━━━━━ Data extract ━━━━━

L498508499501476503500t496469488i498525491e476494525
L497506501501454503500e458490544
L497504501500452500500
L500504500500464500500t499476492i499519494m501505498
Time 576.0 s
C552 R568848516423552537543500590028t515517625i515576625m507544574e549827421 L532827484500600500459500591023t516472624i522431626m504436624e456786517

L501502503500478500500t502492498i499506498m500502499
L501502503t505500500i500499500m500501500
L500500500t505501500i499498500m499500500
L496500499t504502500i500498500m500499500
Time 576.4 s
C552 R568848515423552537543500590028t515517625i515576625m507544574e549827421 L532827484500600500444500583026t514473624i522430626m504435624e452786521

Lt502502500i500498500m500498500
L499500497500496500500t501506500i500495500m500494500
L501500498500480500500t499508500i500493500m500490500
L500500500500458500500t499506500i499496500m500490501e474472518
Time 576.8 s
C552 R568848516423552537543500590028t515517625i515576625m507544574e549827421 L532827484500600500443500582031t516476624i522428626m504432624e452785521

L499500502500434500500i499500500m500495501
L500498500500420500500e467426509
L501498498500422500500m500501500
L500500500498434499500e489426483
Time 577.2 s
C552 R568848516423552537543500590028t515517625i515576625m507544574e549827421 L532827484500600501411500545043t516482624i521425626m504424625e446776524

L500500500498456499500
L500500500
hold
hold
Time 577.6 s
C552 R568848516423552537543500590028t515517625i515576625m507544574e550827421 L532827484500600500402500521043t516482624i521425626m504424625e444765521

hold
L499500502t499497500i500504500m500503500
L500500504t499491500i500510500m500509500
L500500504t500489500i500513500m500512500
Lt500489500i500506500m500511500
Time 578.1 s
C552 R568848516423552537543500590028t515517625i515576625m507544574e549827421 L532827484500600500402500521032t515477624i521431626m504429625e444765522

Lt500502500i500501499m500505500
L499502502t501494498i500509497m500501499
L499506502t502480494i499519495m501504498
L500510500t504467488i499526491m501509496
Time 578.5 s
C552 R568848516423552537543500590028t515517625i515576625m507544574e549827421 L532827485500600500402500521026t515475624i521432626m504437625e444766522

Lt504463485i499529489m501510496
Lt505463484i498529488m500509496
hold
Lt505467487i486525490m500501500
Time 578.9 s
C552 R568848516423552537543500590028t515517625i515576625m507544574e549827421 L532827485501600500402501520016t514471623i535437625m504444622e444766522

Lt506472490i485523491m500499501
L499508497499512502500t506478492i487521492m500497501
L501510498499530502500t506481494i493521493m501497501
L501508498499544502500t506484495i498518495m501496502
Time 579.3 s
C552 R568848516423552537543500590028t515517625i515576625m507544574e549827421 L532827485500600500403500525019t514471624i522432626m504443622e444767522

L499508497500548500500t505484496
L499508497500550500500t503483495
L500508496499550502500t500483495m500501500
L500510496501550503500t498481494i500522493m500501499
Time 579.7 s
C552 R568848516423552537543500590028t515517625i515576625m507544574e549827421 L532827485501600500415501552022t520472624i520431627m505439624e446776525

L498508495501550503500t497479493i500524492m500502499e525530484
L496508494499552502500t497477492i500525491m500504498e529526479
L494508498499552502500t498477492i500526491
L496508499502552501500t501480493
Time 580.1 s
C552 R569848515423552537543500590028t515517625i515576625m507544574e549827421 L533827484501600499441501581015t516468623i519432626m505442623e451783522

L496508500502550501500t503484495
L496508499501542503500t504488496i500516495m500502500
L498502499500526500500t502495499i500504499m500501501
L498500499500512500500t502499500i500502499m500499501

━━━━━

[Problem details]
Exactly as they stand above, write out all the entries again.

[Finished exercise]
L498508499501476503500t496469488i498525491e476494525
L497506501501454503500e458490544
L497504501500452500500
L500504500500464500500t499476492i499519494m501505498
Time 576.0 s
C552 R568848516423552537543500590028t515517625i515576625m507544574e549827421 L532827484500600500459500591023t516472624i522431626m504436624e456786517

L501502503500478500500t502492498i499506498m500502499
L501502503t505500500i500499500m500501500
L500500500t505501500i499498500m499500500
L496500499t504502500i500498500m500499500
Time 576.4 s
C552 R568848515423552537543500590028t515517625i515576625m507544574e549827421 L532827484500600500444500583026t514473624i522430626m504435624e452786521

Lt502502500i500498500m500498500
L499500497500496500500t501506500i500495500m500494500
L501500498500480500500t499508500i500493500m500490500
L500500500500458500500t499506500i499496500m500490501e474472518
Time 576.8 s
C552 R568848516423552537543500590028t515517625i515576625m507544574e549827421 L532827484500600500443500582031t516476624i522428626m504432624e452785521

L499500502500434500500i499500500m500495501
L500498500500420500500e467426509
L501498498500422500500m500501500
L500500500498434499500e489426483
Time 577.2 s
C552 R568848516423552537543500590028t515517625i515576625m507544574e549827421 L532827484500600501411500545043t516482624i521425626m504424625e446776524

L500500500498456499500
L500500500
hold
hold
Time 577.6 s
C552 R568848516423552537543500590028t515517625i515576625m507544574e550827421 L532827484500600500402500521043t516482624i521425626m504424625e444765521

hold
L499500502t499497500i500504500m500503500
L500500504t499491500i500510500m500509500
L500500504t500489500i500513500m500512500
Lt500489500i500506500m500511500
Time 578.1 s
C552 R568848516423552537543500590028t515517625i515576625m507544574e549827421 L532827484500600500402500521032t515477624i521431626m504429625e444765522

Lt500502500i500501499m500505500
L499502502t501494498i500509497m500501499
L499506502t502480494i499519495m501504498
L500510500t504467488i499526491m501509496
Time 578.5 s
C552 R568848516423552537543500590028t515517625i515576625m507544574e549827421 L532827485500600500402500521026t515475624i521432626m504437625e444766522

Lt504463485i499529489m501510496
Lt505463484i498529488m500509496
hold
Lt505467487i486525490m500501500
Time 578.9 s
C552 R568848516423552537543500590028t515517625i515576625m507544574e549827421 L532827485501600500402501520016t514471623i535437625m504444622e444766522

Lt506472490i485523491m500499501
L499508497499512502500t506478492i487521492m500497501
L501510498499530502500t506481494i493521493m501497501
L501508498499544502500t506484495i498518495m501496502
Time 579.3 s
C552 R568848516423552537543500590028t515517625i515576625m507544574e549827421 L532827485500600500403500525019t514471624i522432626m504443622e444767522

L499508497500548500500t505484496
L499508497500550500500t503483495
L500508496499550502500t500483495m500501500
L500510496501550503500t498481494i500522493m500501499
Time 579.7 s
C552 R568848516423552537543500590028t515517625i515576625m507544574e549827421 L532827485501600500415501552022t520472624i520431627m505439624e446776525

L498508495501550503500t497479493i500524492m500502499e525530484
L496508494499552502500t497477492i500525491m500504498e529526479
L494508498499552502500t498477492i500526491
L496508499502552501500t501480493
Time 580.1 s
C552 R569848515423552537543500590028t515517625i515576625m507544574e549827421 L533827484501600499441501581015t516468623i519432626m505442623e451783522

L496508500502550501500t503484495
L496508499501542503500t504488496i500516495m500502500
L498502499500526500500t502495499i500504499m500501501
L498500499500512500500t502499500i500502499m500499501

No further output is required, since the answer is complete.